The role of a stakeholder changes depending on what they are a stakeholder in. For example, an employee is a stakeholder whose main role is to provide labour. A customer’s main role is to make purchases. A supplier’s main role is to provide resources. 

What are stakeholders in a project?

Stakeholders in a project are people or groups who have a vested interest in the project’s outcome. This includes the project team, sponsors, clients, suppliers and any party affected by or influencing the project.

What is a stakeholder vs shareholder?

A stakeholder is anyone with an interest in an organisation or company, while a shareholder specifically owns shares in a publicly traded company for investment purposes. All shareholders are stakeholders, but not all stakeholders are shareholders.  

What is the role of stakeholders in project management?

In project management, stakeholders play a crucial role in defining project goals and influencing decision-making. Different stakeholders have different roles, including: the project manager, team members working on the project, any legal team overseeing the project, any client, supplier, or third-party involved in the project.  

How do stakeholders affect decision-making?

Stakeholders affect decision-making by:

  • providing input, 
  • expressing concerns, or 
  • exerting their influence.

Are employees considered stakeholders?

Yes, employees are considered stakeholders as they are directly affected by the organisation’s success and contribute to its performance and to reaching its goals.

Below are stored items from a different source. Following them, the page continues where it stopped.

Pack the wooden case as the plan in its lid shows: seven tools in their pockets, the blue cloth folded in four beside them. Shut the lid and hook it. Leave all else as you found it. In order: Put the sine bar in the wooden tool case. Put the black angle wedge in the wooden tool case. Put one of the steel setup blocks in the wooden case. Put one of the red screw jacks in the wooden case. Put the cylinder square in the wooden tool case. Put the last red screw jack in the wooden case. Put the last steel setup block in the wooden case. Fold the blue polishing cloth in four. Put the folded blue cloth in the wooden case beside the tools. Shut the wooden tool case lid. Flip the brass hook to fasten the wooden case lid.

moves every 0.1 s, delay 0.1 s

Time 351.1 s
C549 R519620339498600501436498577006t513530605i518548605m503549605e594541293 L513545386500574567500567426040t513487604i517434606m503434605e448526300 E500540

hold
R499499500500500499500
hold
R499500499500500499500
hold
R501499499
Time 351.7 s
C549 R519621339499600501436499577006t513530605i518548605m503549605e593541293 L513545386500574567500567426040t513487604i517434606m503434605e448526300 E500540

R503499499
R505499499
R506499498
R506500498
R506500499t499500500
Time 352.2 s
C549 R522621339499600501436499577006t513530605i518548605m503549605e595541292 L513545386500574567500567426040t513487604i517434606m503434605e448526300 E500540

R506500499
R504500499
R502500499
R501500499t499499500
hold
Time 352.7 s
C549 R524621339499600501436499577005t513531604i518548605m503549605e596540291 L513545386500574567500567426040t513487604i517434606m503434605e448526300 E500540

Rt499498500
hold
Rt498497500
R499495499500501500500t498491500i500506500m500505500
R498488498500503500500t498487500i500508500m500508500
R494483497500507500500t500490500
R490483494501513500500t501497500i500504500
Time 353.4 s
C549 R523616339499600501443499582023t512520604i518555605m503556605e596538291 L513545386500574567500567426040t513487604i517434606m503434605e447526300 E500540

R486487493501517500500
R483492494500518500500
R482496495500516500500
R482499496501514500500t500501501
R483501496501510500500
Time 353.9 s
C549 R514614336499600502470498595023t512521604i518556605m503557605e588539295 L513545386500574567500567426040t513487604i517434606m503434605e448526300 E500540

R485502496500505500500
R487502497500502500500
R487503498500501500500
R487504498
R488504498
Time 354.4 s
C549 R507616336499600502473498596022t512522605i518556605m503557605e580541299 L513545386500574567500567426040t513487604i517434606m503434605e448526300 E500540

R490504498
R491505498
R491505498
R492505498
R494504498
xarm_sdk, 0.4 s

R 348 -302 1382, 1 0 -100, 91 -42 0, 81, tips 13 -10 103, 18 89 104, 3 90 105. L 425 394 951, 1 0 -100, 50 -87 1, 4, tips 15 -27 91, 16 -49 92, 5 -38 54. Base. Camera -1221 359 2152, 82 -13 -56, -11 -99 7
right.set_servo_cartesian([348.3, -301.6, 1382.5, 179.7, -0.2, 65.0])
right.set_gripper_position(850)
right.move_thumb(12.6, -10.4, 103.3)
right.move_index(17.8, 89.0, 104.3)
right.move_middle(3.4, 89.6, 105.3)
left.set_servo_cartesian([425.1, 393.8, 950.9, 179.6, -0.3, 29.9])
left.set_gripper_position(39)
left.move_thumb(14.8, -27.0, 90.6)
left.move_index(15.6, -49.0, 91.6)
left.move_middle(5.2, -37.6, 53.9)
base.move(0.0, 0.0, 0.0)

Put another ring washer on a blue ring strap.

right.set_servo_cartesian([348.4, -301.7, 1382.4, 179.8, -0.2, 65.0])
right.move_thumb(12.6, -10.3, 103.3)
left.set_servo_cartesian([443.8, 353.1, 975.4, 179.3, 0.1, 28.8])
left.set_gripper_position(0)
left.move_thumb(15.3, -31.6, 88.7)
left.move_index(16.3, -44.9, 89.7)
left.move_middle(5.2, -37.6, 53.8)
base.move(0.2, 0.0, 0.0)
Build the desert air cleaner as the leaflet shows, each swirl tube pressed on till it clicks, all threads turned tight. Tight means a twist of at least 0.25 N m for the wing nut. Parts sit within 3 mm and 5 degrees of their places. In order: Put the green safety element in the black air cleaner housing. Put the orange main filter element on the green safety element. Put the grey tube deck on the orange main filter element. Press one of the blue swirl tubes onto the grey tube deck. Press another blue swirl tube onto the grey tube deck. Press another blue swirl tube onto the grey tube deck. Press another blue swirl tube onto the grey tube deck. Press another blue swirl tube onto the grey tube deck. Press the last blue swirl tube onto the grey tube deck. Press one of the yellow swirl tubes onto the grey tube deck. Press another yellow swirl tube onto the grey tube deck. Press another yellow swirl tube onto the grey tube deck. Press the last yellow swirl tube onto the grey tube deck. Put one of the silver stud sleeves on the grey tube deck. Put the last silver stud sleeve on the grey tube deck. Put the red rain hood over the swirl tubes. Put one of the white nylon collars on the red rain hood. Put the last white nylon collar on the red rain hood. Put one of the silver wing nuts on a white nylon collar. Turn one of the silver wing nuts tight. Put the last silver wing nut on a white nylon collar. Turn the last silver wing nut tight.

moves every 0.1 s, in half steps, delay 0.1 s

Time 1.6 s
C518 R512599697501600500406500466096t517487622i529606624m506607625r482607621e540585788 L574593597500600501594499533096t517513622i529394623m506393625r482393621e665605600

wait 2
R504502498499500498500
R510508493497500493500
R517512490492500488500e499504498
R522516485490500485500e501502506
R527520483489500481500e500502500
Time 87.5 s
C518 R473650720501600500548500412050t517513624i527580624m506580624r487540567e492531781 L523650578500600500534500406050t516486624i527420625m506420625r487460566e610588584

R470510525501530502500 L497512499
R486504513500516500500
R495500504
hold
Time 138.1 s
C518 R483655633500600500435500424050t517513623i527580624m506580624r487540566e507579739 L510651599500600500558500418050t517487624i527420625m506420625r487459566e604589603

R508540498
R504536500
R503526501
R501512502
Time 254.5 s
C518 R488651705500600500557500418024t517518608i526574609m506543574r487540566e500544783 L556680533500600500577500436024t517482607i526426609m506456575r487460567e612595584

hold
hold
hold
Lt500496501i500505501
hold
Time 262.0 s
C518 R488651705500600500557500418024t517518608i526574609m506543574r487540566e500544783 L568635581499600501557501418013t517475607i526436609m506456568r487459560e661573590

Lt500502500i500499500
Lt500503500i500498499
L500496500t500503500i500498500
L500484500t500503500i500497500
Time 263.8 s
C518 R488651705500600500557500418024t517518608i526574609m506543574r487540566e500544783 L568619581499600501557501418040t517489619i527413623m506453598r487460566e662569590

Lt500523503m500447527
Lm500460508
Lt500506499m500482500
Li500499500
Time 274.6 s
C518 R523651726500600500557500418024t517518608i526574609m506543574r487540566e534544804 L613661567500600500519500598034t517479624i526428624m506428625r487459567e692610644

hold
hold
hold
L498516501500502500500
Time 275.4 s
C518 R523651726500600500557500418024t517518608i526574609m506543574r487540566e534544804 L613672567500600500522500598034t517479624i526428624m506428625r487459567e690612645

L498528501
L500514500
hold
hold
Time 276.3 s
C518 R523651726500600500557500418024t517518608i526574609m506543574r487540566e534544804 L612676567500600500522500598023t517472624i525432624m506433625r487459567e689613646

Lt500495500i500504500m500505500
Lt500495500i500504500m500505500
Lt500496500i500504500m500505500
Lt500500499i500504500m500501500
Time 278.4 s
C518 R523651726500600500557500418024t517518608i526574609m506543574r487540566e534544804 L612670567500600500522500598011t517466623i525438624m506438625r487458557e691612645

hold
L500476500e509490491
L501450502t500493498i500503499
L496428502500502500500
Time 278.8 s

How do you engage with stakeholders effectively?

To engage with stakeholders effectively, maintain clear and consistent communication, understand their needs and interests, involve them in decision-making processes and manage expectations through open communication.

What happens when stakeholders are not considered in a project?

When stakeholders are not considered in a project, it can lead to:

  • conflicts, 
  • missed requirements, 
  • resistance to change, 
  • project delays, and 
  • failure to achieve the desired outcomes of the project.